A MIXED METHODS SINGLE-GROUP SINGLE-CENTER FEASIBILITY STUDY OF A FOOD RESPONSE AND ATTENTION TRAINING TO REDUCE UNHEALTHY DIETARY INTAKE AND PROMOTE WEIGHT LOSS IN RACIALLY AND ETHNICALLY DIVERSE PATIENTS WITH OBESITY
Brief description of study
Over 40% of American adults have obesity, with a higher prevalence for racial/ethnic minorities such as Hispanic (47%) and non-Hispanic Black/African American populations (46.8%), increasing their cardiovascular disease risk. Most behavioral interventions do not target attention bias that may be driving food intake, and this may limit their effectiveness. Attention bias to unhealthy foods describes the automatic processes by which these foods capture attention, and activate the brain’s reward system. During computer-based food response training, people can learn to counteract this attention bias by repeatedly inhibiting their responses to unhealthy foods. Afterward, people devalue these foods, experience fewer cravings, and reduce their food intake, binge eating symptoms, and weight. Food response training may be particularly beneficial for people with low inhibitory control who, by definition, demonstrate decreased ability to suppress task-irrelevant behaviors.
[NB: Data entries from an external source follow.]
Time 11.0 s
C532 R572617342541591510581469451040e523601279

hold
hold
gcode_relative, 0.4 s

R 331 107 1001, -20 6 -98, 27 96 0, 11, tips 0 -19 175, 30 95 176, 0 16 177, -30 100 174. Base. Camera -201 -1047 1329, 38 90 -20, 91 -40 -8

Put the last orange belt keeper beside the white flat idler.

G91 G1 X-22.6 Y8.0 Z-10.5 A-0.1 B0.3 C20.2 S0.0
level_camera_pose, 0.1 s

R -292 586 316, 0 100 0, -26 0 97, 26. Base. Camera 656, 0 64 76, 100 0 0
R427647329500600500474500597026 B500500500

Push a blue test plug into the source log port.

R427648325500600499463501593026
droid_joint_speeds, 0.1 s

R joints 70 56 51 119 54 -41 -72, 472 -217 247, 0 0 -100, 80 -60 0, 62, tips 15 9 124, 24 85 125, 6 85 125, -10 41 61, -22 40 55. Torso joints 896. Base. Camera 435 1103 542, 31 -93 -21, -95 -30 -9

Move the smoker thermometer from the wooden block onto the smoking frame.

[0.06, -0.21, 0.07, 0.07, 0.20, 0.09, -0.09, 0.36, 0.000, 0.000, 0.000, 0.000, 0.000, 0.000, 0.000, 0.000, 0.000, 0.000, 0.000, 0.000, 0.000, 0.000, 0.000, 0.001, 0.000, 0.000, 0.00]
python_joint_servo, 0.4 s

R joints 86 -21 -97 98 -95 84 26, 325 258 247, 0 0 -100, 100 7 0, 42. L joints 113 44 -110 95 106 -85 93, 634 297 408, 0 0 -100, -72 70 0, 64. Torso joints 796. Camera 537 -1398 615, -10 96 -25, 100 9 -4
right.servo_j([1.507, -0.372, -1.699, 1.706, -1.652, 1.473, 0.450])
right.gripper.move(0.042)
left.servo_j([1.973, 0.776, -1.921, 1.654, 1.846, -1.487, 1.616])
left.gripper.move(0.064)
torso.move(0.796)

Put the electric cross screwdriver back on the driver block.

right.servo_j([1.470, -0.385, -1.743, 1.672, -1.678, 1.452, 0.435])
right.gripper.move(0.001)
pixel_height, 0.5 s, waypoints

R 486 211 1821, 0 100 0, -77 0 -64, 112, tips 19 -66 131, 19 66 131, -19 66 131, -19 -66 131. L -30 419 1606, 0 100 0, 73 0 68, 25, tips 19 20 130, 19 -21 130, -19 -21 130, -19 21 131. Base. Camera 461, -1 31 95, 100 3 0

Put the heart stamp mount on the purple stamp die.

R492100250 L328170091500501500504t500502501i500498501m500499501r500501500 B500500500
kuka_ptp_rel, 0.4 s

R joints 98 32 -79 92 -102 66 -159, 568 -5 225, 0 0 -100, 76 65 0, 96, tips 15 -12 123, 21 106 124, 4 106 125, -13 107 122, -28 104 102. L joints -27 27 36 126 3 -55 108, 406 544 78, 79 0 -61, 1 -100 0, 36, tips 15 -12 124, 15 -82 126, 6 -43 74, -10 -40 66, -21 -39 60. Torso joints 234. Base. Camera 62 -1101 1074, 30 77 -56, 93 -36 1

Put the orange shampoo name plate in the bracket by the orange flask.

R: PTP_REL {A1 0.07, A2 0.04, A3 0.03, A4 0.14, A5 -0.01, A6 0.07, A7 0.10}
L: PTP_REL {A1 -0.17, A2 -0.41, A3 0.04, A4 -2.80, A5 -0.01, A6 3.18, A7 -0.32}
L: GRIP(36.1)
Food response training has promise as a novel weight-loss treatment, yet most studies to date have taken place in laboratory settings with students. Thus, it is unclear whether findings are generalizable to diverse patient populations and within clinical settings. Using a mixed-methods approach, this study aims to determine the acceptability and feasibility of a food response training intervention among racially and ethnically diverse patients with obesity and elevated cardiovascular disease. We will conduct a single group pre-post study to examine the acceptability and feasibility of the food response training intervention and 12-week outcomes (i.e., dietary intake, weight, and blood pressure). We will also conduct individual interviews with a subset of patients to examine patients’ perceptions of the food response training intervention. We also explore if the effects of the food response training intervention on reduced dietary intake and weight will be stronger for patients who score low on the inhibitory self-control scale. Food response training is a novel and potentially scalable weight-loss intervention that may help diverse patients with obesity to consume healthy foods, lose weight, and improve their cardiovascular health.